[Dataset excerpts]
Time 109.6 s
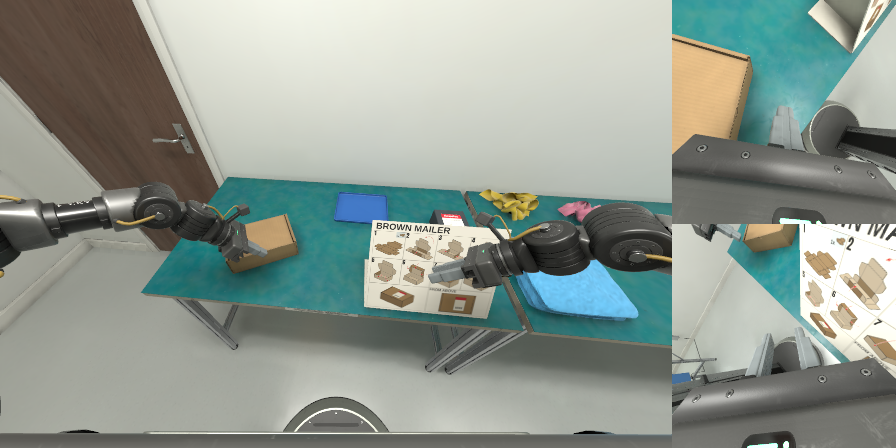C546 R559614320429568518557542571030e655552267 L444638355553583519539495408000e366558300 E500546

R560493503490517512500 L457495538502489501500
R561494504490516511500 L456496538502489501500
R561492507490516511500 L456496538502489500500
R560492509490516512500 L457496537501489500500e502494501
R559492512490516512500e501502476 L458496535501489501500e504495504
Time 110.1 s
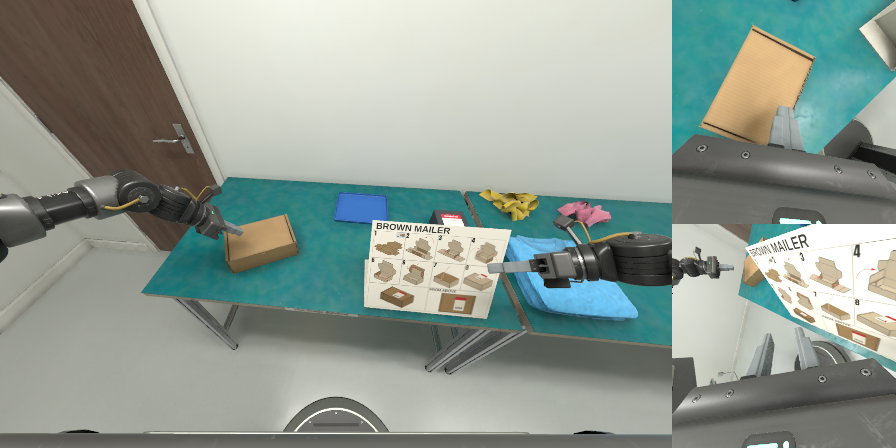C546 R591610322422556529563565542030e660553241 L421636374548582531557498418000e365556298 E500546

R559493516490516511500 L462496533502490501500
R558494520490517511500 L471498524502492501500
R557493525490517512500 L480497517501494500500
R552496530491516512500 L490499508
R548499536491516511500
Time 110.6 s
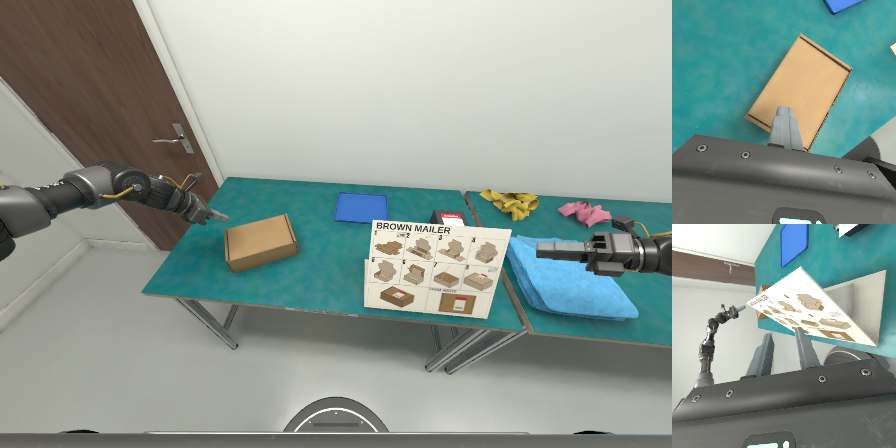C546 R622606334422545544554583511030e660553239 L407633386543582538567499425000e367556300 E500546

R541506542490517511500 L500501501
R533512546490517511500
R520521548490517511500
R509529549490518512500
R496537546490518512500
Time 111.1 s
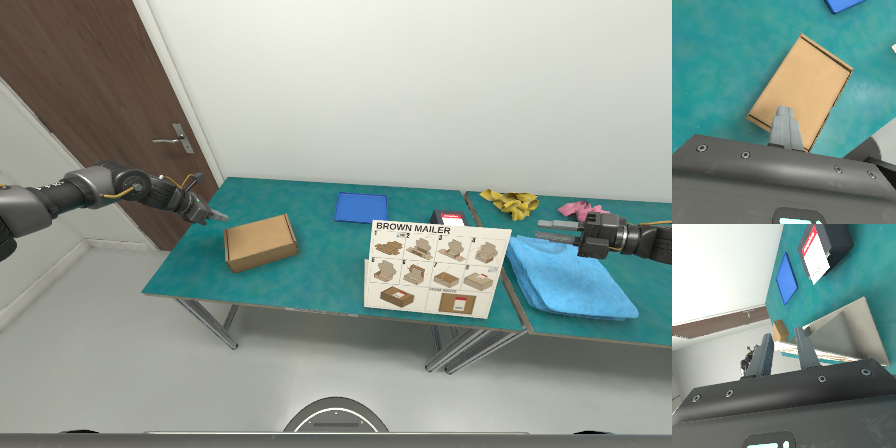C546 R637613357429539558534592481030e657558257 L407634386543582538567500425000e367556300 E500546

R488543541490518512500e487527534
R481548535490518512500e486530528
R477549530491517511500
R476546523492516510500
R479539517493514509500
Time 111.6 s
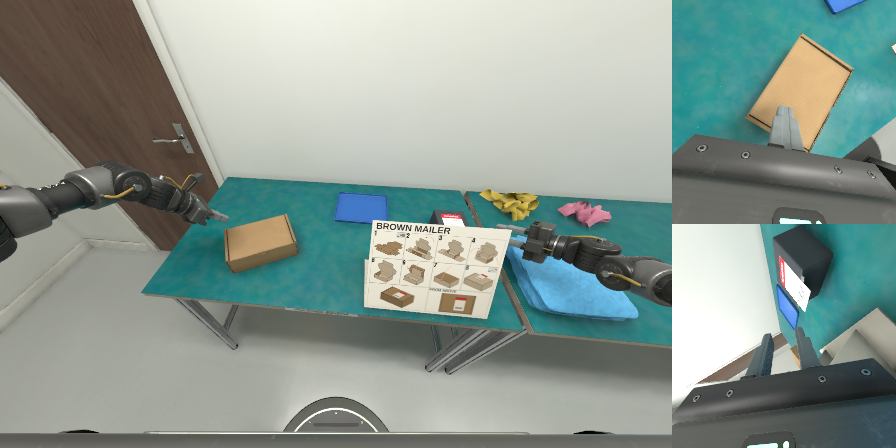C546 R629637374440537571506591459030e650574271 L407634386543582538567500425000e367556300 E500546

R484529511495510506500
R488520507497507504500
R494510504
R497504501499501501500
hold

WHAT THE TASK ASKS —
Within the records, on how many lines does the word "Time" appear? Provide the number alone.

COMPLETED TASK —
5